On Tuesday, Chinese President Xi Jinping announced a planned rollback of the manufacturing foreign ownership limits first set forth in the 1990s, which require that manufacturing operations in China be at least 50% Chinese owned. Specifically, China will begin by eliminating this ownership requirement for electric vehicle production and gradually roll back the requirements for all other automobiles as well as airplane manufacturing and shipbuilding until all limits are lifted in 2022. This move, coupled with China’s aggressive 10% electric vehicle mandate starting in 2019, emphasizes the concerted efforts being taken by the Chinese government to dominate the future global electric vehicle manufacturing industry.
In concert with the easing of foreign ownership limits, China has also indicated that it is likely to dramatically lower its current 25% tariff imposed on imported vehicles. In a shift from its historical protectionist position, China is clearly readying its economy to be a global EV manufacturing hub. By dropping import tariffs, Chinese exports are less likely to be met with reciprocal tariffs which would have a chilling effect on the growing Chinese automobile export market.
While U.S. companies have only recently looked to China as a global manufacturing source (in 2017, about 50,000 vehicles were imported from China to the United States), Chinese business have long had eyes on the United States as a target export market. In the startup space, Chinese-backed companies such as Faraday Future and SF Motors have aimed to enter the U.S. market by following Tesla’s model. In fact, SF motors has even brought in original Tesla founder, Martin Eberhard as its Chief Innovation Officer to help launch the company.

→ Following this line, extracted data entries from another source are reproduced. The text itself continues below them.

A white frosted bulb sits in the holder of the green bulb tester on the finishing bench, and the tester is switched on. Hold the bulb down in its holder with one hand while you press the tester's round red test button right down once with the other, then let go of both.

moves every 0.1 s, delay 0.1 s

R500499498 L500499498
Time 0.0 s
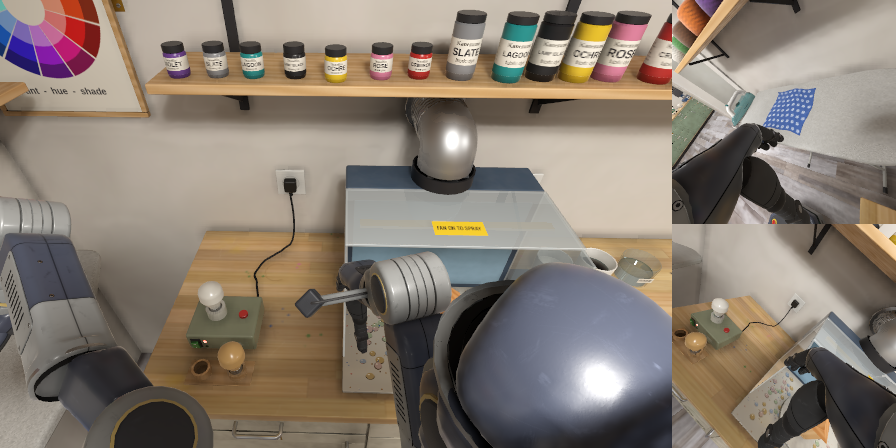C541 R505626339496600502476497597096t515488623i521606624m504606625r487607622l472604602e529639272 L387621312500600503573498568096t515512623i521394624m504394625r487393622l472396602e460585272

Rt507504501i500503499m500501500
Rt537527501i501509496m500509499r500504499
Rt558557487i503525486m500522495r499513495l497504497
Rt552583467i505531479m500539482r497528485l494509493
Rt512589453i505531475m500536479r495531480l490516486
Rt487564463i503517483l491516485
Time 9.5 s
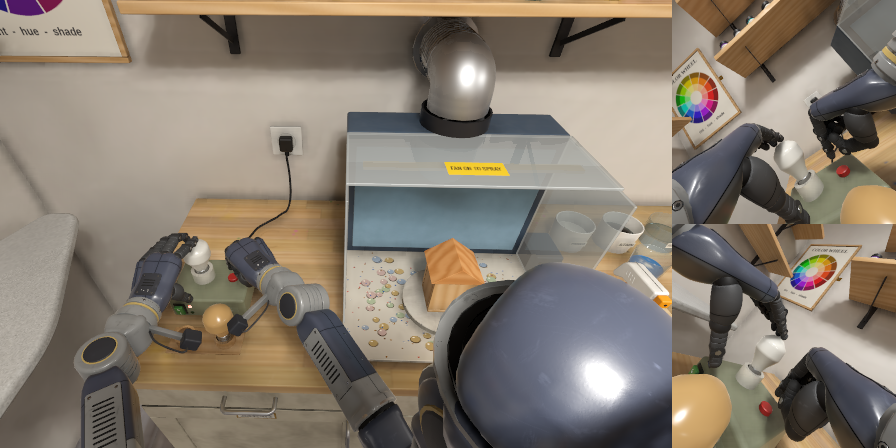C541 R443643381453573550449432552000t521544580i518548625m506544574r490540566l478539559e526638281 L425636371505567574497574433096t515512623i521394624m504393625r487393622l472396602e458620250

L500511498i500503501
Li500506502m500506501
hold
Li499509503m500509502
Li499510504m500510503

Using a different approach, Geely, which had tried and failed to enter the U.S. market on its own in 2008, acquired Volvo from Ford in 2010 and has enabled Volvo to almost double its annual sales since the acquisition. Even with the prior failures of both Geely and Chery to directly enter the United States, that has not stopped GAC from making its own entrance after displaying its product at the 2018 North America International Auto Show in Detroit.
However, finding a consistent way into the United States or even global automobile manufacturing market will present its challenges. U.S. manufacturers have long been skeptical of entering China due to misappropriation of intellectual property, which will only become a larger concern with the advent of autonomous technology. While President Xi has indicated that IP rights will be strengthened in the future, the similarity between GAC and GMC in both name and appearance, and Geely’s Lynk & CO and Ford’s Lincoln brand, which also challenged Geely’s attempted trademark registration, are clear representations that Chinese companies will still push the limits with intellectual property.
In the meantime, some relationships between global automobile manufacturers and their Chinese joint venture partners have been in place for almost two decades and regardless of the shifts in ownership restrictions, easing of tariffs, and strengthening of IP protections, global manufacturers have expressed initial resistance to change. After hearing many of these manufacturers assure the public that these joint venture partnerships are here to stay, the attempted economic transition may be slower than initially anticipated, but rest assured, it’s coming.